Récit plein de poésie et de fantaisie sur l'adolescence exaltée qui enflamme l'extraordinaire et étouffe l'ordinaire, c'est aussi un récit dérangeant et oppressant. Nous y observons ces enfants tisser leur monde avec des fils de soie qui se resserrent inexorablement sur eux. Un peu à l'image du cirque de puces imaginaire de John Hammond (alias Richard Attenborough) dans le film Jurassic Park. Pauvre cocoon illusoire. Pauvres marionnettes démantibulées. Impossible cependant de rester sur le pas de la porte. Soit on entre dans la chambre - leur chambre - (au risque de devenir soit même un jouet entre leurs mains), soit on claque la porte et on s'en retourne d'où on vient. Car il n'y a pas de demi mesure avec ce genre d'ouvrage qui prend toute sa dimension dans l'excès: soit on aime, soit on n'aime pas!

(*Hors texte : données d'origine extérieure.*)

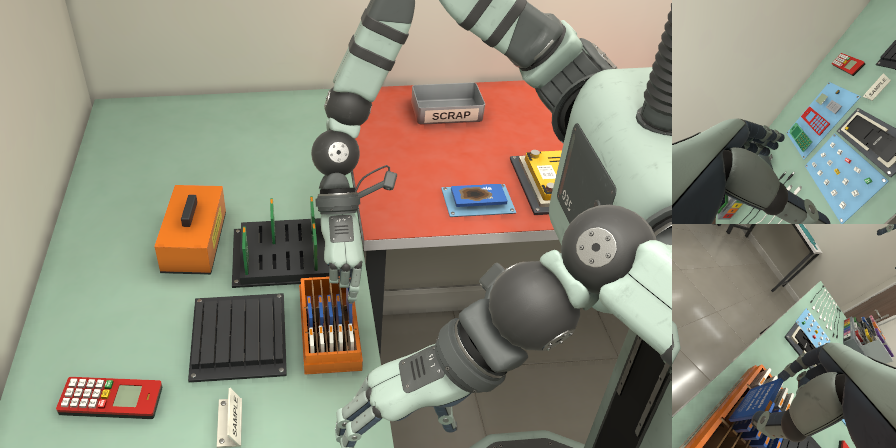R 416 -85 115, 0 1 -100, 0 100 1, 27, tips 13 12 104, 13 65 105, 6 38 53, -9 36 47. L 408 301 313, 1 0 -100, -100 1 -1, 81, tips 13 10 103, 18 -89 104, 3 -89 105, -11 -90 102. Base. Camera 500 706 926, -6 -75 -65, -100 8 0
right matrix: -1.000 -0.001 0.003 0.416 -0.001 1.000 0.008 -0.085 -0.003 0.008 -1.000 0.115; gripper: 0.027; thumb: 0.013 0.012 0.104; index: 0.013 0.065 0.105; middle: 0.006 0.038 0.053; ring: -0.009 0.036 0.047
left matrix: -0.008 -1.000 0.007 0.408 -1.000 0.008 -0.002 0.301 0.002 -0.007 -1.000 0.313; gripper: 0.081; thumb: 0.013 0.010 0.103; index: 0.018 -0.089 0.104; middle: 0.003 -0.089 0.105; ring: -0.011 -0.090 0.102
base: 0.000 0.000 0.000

Publié en 1929, cela n'en demeure pas moins un récit terriblement intemporel, et difficile à cataloguer d'ailleurs.

Je vous recommande de le lire sur fond de musique classique ou d'opéra. C'est très agréable. La musicalité qui se dégage naturellement de ce récit créée une sorte d'osmose entre les deux. A mon avis, les oeuvres musicales qui le représente le mieux, sont l'opus 64 de "Romeo et Juliette: Danse des Chevaliers" (Serge Prokofiev) & "Danse Macabre" (Camille Saint-Saëns). L'une met plus en exergue une tension addictive, l'autre un envoutement torturé, mais les deux subliment l'émotion dans ses extrêmes : amour et haine, adoration et répulsion, vie et mort...Tout simplement Grandiose! Enfin, ce choix n'est que le reflet de mon interprétation musicale du livre ! Par conséquent, une liste très très loin d'être exhaustive.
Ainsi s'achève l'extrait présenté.